Fortunatamente contro gli afidi sono possibili molti espedienti e misure preventive, come l’irrorazione di estratti ad azione repellente di aglio, di peperoncino e di ortica. Evitare i trattamenti con insetticidi convenzionali non selettivi è di per sé una buona pratica, perché preserva gli insetti predatori naturali. Ma in caso di forti attacchi, è possibile intervenire spruzzando sapone di Marsiglia diluito in acqua, nelle ore fresche per non causare ustioni alle piante.
Raccolta delle mandorle
La raccolta delle mandorle si esegue quando sono secche, percuotendo le piante con appositi strumenti, dopo aver steso reti o teli su tutta la proiezione della chioma, e questo sistema viene chiamato “abbacchiatura”.
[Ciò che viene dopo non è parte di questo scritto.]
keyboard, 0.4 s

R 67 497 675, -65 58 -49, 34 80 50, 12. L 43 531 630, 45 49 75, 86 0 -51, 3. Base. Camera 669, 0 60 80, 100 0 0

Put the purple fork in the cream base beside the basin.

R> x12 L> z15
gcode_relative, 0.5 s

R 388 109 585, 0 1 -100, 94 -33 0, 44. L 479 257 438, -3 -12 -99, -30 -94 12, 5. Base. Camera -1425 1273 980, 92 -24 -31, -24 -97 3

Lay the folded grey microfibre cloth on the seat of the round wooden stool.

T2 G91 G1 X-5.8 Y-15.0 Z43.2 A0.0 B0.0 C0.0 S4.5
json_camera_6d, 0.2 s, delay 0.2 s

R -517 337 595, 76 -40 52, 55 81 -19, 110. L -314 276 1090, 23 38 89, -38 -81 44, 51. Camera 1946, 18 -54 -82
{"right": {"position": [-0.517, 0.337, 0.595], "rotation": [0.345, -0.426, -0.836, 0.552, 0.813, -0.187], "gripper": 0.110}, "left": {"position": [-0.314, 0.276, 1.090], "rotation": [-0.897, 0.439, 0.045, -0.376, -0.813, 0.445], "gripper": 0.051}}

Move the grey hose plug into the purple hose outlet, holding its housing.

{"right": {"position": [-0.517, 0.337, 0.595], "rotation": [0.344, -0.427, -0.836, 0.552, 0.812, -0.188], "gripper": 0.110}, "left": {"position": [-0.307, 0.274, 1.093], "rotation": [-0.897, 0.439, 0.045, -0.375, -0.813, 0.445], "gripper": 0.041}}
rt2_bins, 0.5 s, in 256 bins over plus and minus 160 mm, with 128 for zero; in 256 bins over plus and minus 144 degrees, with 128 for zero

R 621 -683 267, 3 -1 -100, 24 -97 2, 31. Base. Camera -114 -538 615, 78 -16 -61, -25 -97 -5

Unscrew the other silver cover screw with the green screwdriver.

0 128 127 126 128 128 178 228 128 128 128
Dopodiché bisogna eseguire la smallatura, operazione con cui si elimina la parte esterna del frutto, e che si esegue manualmente per poche piante, ma che richiede delle macchine smallatrici nel caso di produzioni professionali.
Il periodo di maturazione delle mandorle è compreso tra agosto e settembre a seconda delle varietà e da una pianta si possono raccogliere circa 6-7 kg di mandorle sgusciate.
Le mandorle si mangiano tali e quali o in ghiotte preparazioni come torte, pasta di mandorle, crema di mandorle spalmabile, gelati.
Varietà di mandorle
Si trovano numerose varietà di mandorli, e anche diversi ecotipi legati ai vari territori.
Una varietà a fioritura tardiva, e quindi a minore rischio di gelate primaverili è la Genco, che è anche autofertile e produce con costanza, consigliata quindi da coltivare al nord. Anche la Falsa barese presenta caratteristiche analoghe, mentre Tuono è una varietà dal buon sapore ma meno costante nelle produzioni; una varietà autosterile ma buona e a fioritura tardiva è Glorieta, mentre a fioritura precoce ma autosterile e di buon sapore citiamo la Sannicandro.